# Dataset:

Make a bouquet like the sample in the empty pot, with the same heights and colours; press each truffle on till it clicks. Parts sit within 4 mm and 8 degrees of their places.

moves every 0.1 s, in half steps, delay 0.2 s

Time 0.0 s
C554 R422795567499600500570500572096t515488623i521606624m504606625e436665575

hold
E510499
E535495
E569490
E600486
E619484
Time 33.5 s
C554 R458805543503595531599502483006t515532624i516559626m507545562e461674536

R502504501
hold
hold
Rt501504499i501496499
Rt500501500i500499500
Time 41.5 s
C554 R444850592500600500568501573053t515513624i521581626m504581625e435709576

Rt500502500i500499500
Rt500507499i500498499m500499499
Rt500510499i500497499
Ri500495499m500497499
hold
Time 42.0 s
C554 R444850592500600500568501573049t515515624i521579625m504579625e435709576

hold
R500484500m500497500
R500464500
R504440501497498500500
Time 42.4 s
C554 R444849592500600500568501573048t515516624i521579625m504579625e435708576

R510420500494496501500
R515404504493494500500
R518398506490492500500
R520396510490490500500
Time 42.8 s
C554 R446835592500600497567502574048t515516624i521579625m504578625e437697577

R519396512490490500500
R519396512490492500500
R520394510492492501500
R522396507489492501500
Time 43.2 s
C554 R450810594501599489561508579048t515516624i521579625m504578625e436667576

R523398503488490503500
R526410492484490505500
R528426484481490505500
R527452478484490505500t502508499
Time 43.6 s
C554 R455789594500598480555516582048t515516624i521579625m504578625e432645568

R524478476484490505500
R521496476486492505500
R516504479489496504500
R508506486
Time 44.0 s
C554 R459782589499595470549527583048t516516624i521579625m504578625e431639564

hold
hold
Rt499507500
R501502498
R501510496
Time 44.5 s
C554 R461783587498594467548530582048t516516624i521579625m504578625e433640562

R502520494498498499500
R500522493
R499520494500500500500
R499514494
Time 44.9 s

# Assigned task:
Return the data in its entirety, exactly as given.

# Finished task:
Make a bouquet like the sample in the empty pot, with the same heights and colours; press each truffle on till it clicks. Parts sit within 4 mm and 8 degrees of their places.

moves every 0.1 s, in half steps, delay 0.2 s

Time 0.0 s
C554 R422795567499600500570500572096t515488623i521606624m504606625e436665575

hold
E510499
E535495
E569490
E600486
E619484
Time 33.5 s
C554 R458805543503595531599502483006t515532624i516559626m507545562e461674536

R502504501
hold
hold
Rt501504499i501496499
Rt500501500i500499500
Time 41.5 s
C554 R444850592500600500568501573053t515513624i521581626m504581625e435709576

Rt500502500i500499500
Rt500507499i500498499m500499499
Rt500510499i500497499
Ri500495499m500497499
hold
Time 42.0 s
C554 R444850592500600500568501573049t515515624i521579625m504579625e435709576

hold
R500484500m500497500
R500464500
R504440501497498500500
Time 42.4 s
C554 R444849592500600500568501573048t515516624i521579625m504579625e435708576

R510420500494496501500
R515404504493494500500
R518398506490492500500
R520396510490490500500
Time 42.8 s
C554 R446835592500600497567502574048t515516624i521579625m504578625e437697577

R519396512490490500500
R519396512490492500500
R520394510492492501500
R522396507489492501500
Time 43.2 s
C554 R450810594501599489561508579048t515516624i521579625m504578625e436667576

R523398503488490503500
R526410492484490505500
R528426484481490505500
R527452478484490505500t502508499
Time 43.6 s
C554 R455789594500598480555516582048t515516624i521579625m504578625e432645568

R524478476484490505500
R521496476486492505500
R516504479489496504500
R508506486
Time 44.0 s
C554 R459782589499595470549527583048t516516624i521579625m504578625e431639564

hold
hold
Rt499507500
R501502498
R501510496
Time 44.5 s
C554 R461783587498594467548530582048t516516624i521579625m504578625e433640562

R502520494498498499500
R500522493
R499520494500500500500
R499514494
Time 44.9 s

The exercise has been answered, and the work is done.